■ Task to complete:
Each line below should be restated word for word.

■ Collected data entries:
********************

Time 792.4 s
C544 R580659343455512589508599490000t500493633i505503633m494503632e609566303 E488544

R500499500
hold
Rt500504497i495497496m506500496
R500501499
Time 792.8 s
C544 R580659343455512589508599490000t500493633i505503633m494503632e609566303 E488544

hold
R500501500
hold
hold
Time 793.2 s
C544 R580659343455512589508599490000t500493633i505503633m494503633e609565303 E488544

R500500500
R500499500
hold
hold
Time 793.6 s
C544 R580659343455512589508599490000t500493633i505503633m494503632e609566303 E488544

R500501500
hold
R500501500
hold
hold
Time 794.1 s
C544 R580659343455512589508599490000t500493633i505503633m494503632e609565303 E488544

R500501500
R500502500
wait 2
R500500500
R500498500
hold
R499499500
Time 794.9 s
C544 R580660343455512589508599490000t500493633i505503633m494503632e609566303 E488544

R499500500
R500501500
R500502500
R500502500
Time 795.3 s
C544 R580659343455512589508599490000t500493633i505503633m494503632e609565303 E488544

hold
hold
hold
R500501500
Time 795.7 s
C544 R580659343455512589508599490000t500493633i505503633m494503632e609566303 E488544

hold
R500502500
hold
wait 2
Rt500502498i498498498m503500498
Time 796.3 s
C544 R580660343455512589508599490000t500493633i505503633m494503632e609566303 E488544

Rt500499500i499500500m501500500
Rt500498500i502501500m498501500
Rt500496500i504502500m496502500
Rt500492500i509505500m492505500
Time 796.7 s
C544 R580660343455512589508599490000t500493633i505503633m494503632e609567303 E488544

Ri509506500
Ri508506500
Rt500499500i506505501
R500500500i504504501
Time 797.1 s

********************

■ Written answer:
Time 792.4 s
C544 R580659343455512589508599490000t500493633i505503633m494503632e609566303 E488544

R500499500
hold
Rt500504497i495497496m506500496
R500501499
Time 792.8 s
C544 R580659343455512589508599490000t500493633i505503633m494503632e609566303 E488544

hold
R500501500
hold
hold
Time 793.2 s
C544 R580659343455512589508599490000t500493633i505503633m494503633e609565303 E488544

R500500500
R500499500
hold
hold
Time 793.6 s
C544 R580659343455512589508599490000t500493633i505503633m494503632e609566303 E488544

R500501500
hold
R500501500
hold
hold
Time 794.1 s
C544 R580659343455512589508599490000t500493633i505503633m494503632e609565303 E488544

R500501500
R500502500
wait 2
R500500500
R500498500
hold
R499499500
Time 794.9 s
C544 R580660343455512589508599490000t500493633i505503633m494503632e609566303 E488544

R499500500
R500501500
R500502500
R500502500
Time 795.3 s
C544 R580659343455512589508599490000t500493633i505503633m494503632e609565303 E488544

hold
hold
hold
R500501500
Time 795.7 s
C544 R580659343455512589508599490000t500493633i505503633m494503632e609566303 E488544

hold
R500502500
hold
wait 2
Rt500502498i498498498m503500498
Time 796.3 s
C544 R580660343455512589508599490000t500493633i505503633m494503632e609566303 E488544

Rt500499500i499500500m501500500
Rt500498500i502501500m498501500
Rt500496500i504502500m496502500
Rt500492500i509505500m492505500
Time 796.7 s
C544 R580660343455512589508599490000t500493633i505503633m494503632e609567303 E488544

Ri509506500
Ri508506500
Rt500499500i506505501
R500500500i504504501
Time 797.1 s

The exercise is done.